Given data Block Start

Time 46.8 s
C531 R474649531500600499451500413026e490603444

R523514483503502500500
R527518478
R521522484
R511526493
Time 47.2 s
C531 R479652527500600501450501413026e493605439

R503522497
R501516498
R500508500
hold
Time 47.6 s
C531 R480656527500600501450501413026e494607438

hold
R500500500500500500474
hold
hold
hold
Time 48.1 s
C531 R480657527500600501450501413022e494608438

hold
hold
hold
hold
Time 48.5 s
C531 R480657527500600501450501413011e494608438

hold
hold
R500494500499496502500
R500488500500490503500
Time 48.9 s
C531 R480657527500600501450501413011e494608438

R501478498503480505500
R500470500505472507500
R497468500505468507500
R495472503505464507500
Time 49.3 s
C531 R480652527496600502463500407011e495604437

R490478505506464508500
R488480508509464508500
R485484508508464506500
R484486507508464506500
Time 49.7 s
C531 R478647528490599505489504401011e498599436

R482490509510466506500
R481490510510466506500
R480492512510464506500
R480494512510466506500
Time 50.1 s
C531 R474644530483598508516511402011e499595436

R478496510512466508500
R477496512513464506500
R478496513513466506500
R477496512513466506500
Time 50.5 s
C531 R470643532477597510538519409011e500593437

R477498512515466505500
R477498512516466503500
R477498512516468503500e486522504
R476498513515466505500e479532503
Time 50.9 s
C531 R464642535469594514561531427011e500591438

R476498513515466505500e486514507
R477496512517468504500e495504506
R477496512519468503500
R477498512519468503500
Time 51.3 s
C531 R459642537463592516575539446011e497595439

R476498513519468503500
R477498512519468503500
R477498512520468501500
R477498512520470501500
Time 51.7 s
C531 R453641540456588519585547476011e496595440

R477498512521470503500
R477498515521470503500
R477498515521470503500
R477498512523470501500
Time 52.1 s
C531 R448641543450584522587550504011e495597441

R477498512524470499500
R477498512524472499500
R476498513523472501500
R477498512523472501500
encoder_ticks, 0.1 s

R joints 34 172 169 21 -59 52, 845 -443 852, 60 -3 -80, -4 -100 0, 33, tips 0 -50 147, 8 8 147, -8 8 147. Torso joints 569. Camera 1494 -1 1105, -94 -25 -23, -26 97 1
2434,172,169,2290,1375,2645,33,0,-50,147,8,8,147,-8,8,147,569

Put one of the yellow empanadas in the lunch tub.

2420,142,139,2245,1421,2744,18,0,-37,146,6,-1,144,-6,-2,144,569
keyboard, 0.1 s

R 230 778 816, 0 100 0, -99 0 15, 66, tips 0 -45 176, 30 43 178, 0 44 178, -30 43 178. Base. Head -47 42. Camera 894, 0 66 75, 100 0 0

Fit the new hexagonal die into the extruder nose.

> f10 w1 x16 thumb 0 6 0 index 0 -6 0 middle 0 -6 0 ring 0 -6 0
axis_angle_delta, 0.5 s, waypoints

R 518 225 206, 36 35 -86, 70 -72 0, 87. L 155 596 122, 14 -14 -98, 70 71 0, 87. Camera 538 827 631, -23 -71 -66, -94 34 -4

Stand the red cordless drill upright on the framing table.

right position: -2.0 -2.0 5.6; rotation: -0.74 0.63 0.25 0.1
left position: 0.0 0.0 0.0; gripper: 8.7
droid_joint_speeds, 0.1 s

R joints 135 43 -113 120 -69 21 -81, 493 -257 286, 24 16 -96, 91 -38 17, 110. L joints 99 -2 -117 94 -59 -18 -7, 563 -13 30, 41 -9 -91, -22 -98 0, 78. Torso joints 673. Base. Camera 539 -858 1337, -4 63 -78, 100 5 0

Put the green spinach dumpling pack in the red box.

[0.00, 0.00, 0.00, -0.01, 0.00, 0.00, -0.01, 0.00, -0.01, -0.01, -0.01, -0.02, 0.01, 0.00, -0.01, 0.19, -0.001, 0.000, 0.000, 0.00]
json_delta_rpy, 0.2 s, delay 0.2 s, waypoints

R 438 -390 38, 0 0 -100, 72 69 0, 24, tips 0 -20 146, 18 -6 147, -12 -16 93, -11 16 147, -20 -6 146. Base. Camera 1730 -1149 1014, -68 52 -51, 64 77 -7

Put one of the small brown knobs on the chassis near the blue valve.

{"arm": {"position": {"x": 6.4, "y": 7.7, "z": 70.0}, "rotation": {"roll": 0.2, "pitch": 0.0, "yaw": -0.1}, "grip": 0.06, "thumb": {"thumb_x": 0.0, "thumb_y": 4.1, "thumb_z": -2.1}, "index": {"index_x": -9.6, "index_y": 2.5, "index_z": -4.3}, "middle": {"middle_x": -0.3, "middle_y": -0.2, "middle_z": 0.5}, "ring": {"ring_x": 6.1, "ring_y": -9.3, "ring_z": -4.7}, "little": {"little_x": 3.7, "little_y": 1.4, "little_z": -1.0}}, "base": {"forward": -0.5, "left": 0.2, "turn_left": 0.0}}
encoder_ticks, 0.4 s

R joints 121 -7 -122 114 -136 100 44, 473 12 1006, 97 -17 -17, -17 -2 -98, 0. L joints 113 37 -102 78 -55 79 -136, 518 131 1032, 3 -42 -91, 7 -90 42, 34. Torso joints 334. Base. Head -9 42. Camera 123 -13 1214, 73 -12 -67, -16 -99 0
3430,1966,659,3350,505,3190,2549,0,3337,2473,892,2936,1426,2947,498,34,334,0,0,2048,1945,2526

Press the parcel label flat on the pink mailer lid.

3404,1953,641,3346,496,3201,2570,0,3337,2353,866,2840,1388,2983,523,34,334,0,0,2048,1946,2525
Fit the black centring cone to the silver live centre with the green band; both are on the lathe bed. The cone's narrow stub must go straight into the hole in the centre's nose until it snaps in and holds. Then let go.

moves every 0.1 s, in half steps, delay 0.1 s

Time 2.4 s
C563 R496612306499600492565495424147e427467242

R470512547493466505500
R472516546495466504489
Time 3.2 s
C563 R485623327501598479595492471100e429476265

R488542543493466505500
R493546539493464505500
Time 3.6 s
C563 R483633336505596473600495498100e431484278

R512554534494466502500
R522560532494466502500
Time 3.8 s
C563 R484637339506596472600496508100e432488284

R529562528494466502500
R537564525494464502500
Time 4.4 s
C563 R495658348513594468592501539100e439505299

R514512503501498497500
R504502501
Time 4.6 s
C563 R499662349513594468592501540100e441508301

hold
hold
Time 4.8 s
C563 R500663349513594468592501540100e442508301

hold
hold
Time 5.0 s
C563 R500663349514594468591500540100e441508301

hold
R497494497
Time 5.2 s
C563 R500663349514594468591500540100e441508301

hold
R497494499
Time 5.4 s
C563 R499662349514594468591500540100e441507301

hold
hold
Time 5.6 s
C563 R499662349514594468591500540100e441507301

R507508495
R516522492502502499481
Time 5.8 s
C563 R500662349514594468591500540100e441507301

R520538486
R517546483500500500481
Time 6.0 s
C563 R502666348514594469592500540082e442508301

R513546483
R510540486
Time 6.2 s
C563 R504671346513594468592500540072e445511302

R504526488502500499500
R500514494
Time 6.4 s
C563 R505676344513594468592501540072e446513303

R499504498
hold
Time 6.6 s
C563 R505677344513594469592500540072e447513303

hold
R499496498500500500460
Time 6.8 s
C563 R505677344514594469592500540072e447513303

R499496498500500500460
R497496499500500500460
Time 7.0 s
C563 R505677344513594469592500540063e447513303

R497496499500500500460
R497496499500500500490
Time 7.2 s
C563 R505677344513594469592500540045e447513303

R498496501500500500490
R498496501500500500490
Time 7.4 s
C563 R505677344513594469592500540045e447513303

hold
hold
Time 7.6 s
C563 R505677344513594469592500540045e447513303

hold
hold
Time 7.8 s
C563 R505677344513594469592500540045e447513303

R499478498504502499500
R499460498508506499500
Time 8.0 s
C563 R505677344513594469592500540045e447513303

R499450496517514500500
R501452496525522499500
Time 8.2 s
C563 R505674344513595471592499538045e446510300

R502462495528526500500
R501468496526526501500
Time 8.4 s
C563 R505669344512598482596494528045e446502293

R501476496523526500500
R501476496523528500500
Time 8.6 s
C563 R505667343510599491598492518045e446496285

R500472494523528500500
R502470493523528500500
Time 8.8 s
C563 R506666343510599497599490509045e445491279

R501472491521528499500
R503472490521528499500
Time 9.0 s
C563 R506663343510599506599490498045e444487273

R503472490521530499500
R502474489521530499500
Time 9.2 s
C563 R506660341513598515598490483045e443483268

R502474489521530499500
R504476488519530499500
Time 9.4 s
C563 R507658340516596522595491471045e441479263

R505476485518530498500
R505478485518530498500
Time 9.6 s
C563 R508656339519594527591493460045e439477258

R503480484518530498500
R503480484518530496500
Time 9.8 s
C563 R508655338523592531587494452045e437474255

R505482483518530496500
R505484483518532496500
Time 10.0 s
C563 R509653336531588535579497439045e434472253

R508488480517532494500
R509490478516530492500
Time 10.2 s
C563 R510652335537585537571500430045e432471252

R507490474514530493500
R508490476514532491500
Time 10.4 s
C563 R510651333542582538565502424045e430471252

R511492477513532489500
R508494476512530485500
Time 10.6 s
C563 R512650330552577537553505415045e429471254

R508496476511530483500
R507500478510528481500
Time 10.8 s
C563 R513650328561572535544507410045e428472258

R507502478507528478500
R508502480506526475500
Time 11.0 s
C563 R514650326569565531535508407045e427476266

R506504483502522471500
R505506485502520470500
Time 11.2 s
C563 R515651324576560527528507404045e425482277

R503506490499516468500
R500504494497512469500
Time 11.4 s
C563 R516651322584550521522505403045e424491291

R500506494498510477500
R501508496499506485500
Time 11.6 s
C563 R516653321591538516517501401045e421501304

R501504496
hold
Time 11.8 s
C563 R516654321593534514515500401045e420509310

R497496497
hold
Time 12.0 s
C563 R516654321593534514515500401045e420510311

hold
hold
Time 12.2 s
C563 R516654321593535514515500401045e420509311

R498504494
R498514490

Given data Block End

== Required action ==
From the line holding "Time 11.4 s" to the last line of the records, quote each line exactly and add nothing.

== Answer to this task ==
Time 11.4 s
C563 R516651322584550521522505403045e424491291

R500506494498510477500
R501508496499506485500
Time 11.6 s
C563 R516653321591538516517501401045e421501304

R501504496
hold
Time 11.8 s
C563 R516654321593534514515500401045e420509310

R497496497
hold
Time 12.0 s
C563 R516654321593534514515500401045e420510311

hold
hold
Time 12.2 s
C563 R516654321593535514515500401045e420509311

R498504494
R498514490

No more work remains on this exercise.